Sunday, February 3, 2013

Bow Tie Pasta with Sausage, Tomatoes, and Cream

Photo courtesy of All Recipes
This is similar to a dish I made last month, but uses Italian sausage (instead of chicken and bacon). Original recipe says to simmer it or 8-10 minutes but I like a nice thick cream sauce so I extended the simmer time to approximately 30 minutes, which did the trick.

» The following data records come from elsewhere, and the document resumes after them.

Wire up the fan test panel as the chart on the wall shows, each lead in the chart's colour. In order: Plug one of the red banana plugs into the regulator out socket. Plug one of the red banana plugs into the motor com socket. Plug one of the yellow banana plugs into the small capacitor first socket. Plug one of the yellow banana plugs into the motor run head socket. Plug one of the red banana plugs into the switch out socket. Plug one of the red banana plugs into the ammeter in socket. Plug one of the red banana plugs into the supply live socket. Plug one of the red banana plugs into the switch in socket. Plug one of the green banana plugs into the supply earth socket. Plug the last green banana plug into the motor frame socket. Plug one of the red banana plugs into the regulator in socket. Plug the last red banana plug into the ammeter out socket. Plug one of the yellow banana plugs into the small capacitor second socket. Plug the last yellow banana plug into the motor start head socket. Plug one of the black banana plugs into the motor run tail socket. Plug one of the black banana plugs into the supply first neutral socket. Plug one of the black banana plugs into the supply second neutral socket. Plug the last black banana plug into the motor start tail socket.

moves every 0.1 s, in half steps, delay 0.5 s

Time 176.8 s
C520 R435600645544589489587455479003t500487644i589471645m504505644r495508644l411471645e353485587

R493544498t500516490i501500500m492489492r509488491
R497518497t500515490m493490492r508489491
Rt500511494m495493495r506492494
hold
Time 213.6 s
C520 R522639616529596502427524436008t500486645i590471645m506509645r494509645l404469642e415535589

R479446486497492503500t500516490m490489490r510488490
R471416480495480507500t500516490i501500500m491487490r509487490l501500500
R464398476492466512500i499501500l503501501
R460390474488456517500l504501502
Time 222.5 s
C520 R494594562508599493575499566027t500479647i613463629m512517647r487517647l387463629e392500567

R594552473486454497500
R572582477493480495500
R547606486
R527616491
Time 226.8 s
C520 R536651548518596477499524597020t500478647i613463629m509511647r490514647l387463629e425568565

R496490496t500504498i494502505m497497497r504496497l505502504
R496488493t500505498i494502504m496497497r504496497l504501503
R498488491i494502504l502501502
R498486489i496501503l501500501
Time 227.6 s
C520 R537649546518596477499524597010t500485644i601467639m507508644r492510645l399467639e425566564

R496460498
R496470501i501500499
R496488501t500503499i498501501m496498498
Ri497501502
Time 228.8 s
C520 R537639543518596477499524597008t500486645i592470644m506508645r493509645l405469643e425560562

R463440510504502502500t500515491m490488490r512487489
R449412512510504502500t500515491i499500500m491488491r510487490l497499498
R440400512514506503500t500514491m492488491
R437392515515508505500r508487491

  • 1-lb package bow tie (farfalle) pasta
  • 2 Tbsp olive oil
  • 1 pound spicy Italian sausage, casings removed and crumbled (I used sausage roll)
  • 1/2 tsp red pepper flakes (optional if you want more heat)
  • 1 large onion, coarsely chopped
  • 3 cloves garlic, minced
  • 1 (28 ounce) can Italian-style plum tomatoes, coarsely chopped (I used (2) 14.5-oz cans of diced tomatoes)
  • 1-1/2 cups heavy cream
  • 1/2 tsp salt
  • 3 Tbsp minced fresh parsley
  1. Bring a large pot of lightly salted water to a boil. Cook pasta in boiling water according to package directions; drain.
  2. Heat oil in a 5-qt dutch oven or large, deep skillet (large enough to hold the sauce and pasta) over medium heat. Cook sausage and pepper flakes (if using) until sausage is evenly brown. 
  3. Add onion and garlic, and cook until onion is tender. 
  4. Stir in tomatoes, cream, and salt. Simmer until mixture thickens, 28-30 minutes.
  5. Stir cooked pasta into sauce, and heat through. Sprinkle with chopped parsley.